More direct Cd structural information can be extracted from the ¹¹¹Cd NMR spectra of CdSe, PbSe–3%CdSe, and PbSe–10%CdSe, as shown in Fig. 2(d). The ¹¹¹Cd NMR spectrum of the CdSe sample shows a resonance at −230 ppm with a shift anisotropy of 310 ppm. As Pb is replaced by Cd in PbSe–3%CdSe, one broad resonance is observed with a shift anisotropy of 390 ppm, implying the solid-solution state formed after Cd alloying. With a further increase of the Cd content (PbSe–10%CdSe), the shift anisotropy significantly increases from 390 ppm to 480 ppm, indicating a more asymmetric Cd local environment.

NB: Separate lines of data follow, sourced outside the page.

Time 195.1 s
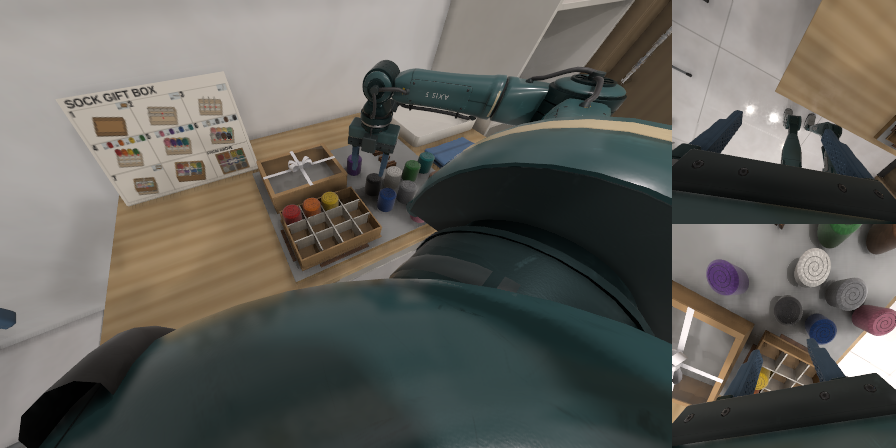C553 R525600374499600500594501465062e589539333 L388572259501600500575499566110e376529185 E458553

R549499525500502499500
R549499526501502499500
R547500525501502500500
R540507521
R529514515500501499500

In addition, a minor broad component appears resonating at −220 ppm because of second phase formation of extra CdSe, which agrees with the ⁷⁷Se NMR results presented above and the TEM results to be discussed later. Therefore, it can be concluded that Cd atoms in PbSe are off-centered from exactly in the octahedral site.

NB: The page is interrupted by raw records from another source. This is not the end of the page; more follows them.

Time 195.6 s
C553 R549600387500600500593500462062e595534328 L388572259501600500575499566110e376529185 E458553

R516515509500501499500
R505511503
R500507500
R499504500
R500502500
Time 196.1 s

Novel nanostructuring in PbSe–xCdSe materials

(1) Tetrahedral nano-precipitates in PbSe–xCdSe with core–shell architecture. According to the existing phase diagram⁵⁷ as well as the trend of the band gap change, we expect Cd to exceed the solubility limit at some concentration. Therefore, we performed advanced electron microscopy studies on the un-doped PbSe–xCdSe samples. Fig. 3(a) displays a typical high-angle annular dark field STEM (HAADF-STEM) image of the PbSe–10%CdSe sample, highlighting mainly the mass contrast in the specimen. Interestingly, numerous faceted precipitates can be observed within each grain of the PbSe matrix. Along the 2-D projection of the electron beam, the precipitates appear as triangles with a size range of 50 to 200 nm. The contrast variation verifies that the precipitates are tetrahedra in 3-D. All the edges of the precipitates in one grain are parallel to each other, indicating a preferred growth plane as well as coherency between the two phases. According to the chemical mappings performed with energy dispersive spectroscopy (EDS), the second phases are rich in Cd and severely deficient in Pb, whereas Se is uniformly distributed across both phases, Fig. 3(b).

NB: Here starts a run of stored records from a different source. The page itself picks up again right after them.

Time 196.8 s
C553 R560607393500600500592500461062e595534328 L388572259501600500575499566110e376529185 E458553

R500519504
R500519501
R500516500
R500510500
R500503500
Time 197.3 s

Fig. 3 Scanning/transmission electron microscopy (S/TEM) analyses of PbSe–10%CdSe. (a) High-angle annular dark field image. A large amount of triangular nano-precipitates is embedded within the grains of the matrix. (b) EDS mapping of a selected area in (a). (c) Typical TEM image of a precipitate sitting in the matrix. The diffraction contrast highlights three different regions: the matrix, the main body of the precipitate and ∼20 nm thick layers as shells between the interfaces. (d) Selected area diffraction pattern (SAED) taken along the [110] zone axis of the matrix, revealing that the interface is the wurtzite CdSe phase. (e) High-resolution STEM image (HRSTEM) with a HAADF mode image of one edge of the precipitate and the matrix. The atomic stacking of the matrix, the matrix–shell interface, the shell, and the core of the precipitate is highlighted in (f)–(i), respectively.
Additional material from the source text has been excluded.